Google is making inroads into the field of social search. However, there are alternative providers that specialize in that field that are already well-established. One such search engine is PeopleBrowsr.

Similar to how Google has indexed the web, PeopleBrowsr has indexed Twitter:

With Twitter’s Firehose and our proprietary server technology, we have reliable access to over 3 years of data.

PeopleBrowsr recently introduced a social search engine that has the potential to carve its own niche in the space where Google’s search algorithms and simple Twitter activity trackers intersect.

ReSearch.ly

The new search engine is brand named ReSearch.ly*. PeopleBrowsr has designed Research.ly for “online discovery analysis and interaction”.
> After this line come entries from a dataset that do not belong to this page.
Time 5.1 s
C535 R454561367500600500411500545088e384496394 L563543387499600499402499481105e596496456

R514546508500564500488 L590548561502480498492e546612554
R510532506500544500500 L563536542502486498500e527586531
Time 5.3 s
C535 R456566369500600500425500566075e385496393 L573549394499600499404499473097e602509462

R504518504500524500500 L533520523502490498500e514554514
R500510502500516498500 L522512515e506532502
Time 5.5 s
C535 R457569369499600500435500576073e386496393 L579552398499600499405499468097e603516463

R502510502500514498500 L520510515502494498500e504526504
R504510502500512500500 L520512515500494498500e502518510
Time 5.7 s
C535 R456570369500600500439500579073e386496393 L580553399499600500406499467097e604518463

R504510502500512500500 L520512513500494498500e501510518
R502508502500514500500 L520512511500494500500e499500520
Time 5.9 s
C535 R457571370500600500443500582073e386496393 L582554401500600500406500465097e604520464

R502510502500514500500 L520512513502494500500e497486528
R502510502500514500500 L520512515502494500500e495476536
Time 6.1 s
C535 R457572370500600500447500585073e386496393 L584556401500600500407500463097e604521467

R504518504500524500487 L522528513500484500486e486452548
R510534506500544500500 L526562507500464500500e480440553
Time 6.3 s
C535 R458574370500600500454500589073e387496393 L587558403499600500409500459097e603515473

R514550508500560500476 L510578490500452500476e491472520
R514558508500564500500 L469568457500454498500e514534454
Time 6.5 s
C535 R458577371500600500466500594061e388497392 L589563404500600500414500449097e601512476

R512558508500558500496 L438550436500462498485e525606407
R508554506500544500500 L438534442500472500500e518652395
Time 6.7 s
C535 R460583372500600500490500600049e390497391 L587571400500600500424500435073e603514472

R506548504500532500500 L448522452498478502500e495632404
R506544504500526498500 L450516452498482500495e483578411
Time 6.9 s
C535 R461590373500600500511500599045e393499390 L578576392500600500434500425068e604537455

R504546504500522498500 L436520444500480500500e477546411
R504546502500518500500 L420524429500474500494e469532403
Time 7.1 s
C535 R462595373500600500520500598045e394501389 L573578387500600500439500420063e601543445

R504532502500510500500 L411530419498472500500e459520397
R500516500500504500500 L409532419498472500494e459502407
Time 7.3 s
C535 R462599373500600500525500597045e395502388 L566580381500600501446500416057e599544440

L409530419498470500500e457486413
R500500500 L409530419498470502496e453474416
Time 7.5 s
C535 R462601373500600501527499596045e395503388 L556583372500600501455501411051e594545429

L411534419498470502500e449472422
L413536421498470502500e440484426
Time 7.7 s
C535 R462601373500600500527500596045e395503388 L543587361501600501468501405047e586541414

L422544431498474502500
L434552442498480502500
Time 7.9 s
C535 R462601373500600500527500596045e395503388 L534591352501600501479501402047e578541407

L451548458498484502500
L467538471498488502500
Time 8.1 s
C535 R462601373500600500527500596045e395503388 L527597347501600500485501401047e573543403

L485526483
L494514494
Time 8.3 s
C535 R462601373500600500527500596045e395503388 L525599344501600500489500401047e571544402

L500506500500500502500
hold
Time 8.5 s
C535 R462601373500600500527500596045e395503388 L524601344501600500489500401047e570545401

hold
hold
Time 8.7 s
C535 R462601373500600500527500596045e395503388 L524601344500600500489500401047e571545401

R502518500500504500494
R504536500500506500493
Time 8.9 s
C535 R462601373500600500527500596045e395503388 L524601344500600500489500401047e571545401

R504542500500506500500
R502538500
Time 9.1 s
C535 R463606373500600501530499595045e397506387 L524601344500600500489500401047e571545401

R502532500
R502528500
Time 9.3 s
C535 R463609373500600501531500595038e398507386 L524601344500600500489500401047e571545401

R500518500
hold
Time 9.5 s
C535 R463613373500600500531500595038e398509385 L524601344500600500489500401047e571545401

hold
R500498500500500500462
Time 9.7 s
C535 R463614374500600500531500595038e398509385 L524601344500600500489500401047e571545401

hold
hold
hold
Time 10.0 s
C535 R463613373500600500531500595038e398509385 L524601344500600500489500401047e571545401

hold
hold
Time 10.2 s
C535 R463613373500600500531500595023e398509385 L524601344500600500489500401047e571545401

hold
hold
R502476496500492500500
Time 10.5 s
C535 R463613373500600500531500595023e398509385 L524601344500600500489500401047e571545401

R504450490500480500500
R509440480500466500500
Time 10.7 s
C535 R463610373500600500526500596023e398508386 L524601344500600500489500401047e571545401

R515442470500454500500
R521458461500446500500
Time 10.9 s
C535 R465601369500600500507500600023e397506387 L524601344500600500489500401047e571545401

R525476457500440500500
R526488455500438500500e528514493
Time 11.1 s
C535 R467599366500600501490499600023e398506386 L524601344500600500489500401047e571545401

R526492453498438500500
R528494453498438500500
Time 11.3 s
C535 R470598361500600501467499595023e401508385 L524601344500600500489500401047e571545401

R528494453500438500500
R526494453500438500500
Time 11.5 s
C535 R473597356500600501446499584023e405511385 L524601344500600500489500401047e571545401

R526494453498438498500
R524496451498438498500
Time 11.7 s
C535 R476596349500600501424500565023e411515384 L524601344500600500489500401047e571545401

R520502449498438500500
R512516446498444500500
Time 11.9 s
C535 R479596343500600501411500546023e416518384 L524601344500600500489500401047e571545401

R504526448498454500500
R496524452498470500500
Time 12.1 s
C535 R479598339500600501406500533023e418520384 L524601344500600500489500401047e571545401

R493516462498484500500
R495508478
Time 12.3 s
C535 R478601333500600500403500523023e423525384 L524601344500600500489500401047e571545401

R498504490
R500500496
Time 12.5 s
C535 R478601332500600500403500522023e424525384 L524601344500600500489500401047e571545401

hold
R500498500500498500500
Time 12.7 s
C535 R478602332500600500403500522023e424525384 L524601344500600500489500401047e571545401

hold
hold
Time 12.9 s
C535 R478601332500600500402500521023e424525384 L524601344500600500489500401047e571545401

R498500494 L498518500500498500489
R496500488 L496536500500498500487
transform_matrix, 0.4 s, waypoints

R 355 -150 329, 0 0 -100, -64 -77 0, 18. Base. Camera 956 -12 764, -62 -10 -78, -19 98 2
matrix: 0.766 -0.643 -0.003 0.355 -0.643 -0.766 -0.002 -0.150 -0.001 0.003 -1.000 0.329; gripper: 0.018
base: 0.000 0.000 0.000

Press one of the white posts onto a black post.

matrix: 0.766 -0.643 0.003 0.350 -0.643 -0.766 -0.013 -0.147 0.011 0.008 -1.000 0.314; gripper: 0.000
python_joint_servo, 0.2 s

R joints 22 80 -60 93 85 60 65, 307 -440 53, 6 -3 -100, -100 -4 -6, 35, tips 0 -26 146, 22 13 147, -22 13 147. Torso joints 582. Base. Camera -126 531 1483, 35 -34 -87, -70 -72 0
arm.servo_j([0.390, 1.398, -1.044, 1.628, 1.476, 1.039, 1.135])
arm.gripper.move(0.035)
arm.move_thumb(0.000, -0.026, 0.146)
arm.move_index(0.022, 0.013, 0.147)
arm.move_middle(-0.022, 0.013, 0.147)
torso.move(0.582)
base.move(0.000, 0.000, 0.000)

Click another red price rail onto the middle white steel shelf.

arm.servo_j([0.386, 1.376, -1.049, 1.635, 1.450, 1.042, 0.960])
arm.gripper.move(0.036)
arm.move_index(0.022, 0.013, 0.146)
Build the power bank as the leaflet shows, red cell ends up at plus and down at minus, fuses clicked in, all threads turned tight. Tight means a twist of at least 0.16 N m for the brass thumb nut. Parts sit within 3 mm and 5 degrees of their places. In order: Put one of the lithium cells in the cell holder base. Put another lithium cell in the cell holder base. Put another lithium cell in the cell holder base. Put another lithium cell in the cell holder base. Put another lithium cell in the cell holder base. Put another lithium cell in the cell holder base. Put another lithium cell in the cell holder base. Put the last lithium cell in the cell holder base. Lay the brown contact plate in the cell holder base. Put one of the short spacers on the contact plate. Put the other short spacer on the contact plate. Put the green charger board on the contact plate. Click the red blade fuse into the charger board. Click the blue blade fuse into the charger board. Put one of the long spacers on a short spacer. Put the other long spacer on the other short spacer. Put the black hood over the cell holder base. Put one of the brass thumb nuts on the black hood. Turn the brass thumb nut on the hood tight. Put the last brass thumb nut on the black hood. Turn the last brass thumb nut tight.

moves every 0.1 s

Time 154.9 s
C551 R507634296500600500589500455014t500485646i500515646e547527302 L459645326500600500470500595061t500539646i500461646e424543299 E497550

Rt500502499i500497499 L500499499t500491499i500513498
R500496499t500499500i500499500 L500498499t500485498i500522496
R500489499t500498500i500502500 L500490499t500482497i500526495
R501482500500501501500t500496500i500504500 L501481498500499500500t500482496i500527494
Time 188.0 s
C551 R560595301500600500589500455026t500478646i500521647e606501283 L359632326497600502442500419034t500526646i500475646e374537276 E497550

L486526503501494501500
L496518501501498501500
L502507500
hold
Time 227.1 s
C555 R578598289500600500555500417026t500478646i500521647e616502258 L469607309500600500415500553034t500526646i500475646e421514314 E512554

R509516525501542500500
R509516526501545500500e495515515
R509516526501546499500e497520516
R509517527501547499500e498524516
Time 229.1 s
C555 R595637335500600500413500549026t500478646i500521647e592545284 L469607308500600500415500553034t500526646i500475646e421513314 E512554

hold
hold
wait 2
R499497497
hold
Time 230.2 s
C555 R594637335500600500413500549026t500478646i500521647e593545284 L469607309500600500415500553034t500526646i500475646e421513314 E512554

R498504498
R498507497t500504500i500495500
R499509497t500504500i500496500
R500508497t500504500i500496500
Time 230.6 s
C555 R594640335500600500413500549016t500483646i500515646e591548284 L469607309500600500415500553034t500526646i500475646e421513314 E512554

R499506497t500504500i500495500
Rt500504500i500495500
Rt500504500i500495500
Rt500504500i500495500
Research.ly is for consumers, brand marketers and researchers. Its goal is to

build advanced conversation technologies to assemble the collective intelligence through storing, retrieving and indexing every public human conversation. Now at this pivotal era of digital preservation in social media, we’re releasing 1,000 days of Twitter data – free of charge – for deep historical reporting and social search.

ReSearch.ly differentiates itself by offering these four tracking and analysis functions:

  1. The Interest Graph– Access by topic and keyword
  2. Degrees of Separation– A relationship mapping tool to discover the relationship between any two Twitter users
  3. Community Search– drill down searching for user subsets with one or more common attributes
  4. Location-based Search– drill down search within a geographically targeted user group.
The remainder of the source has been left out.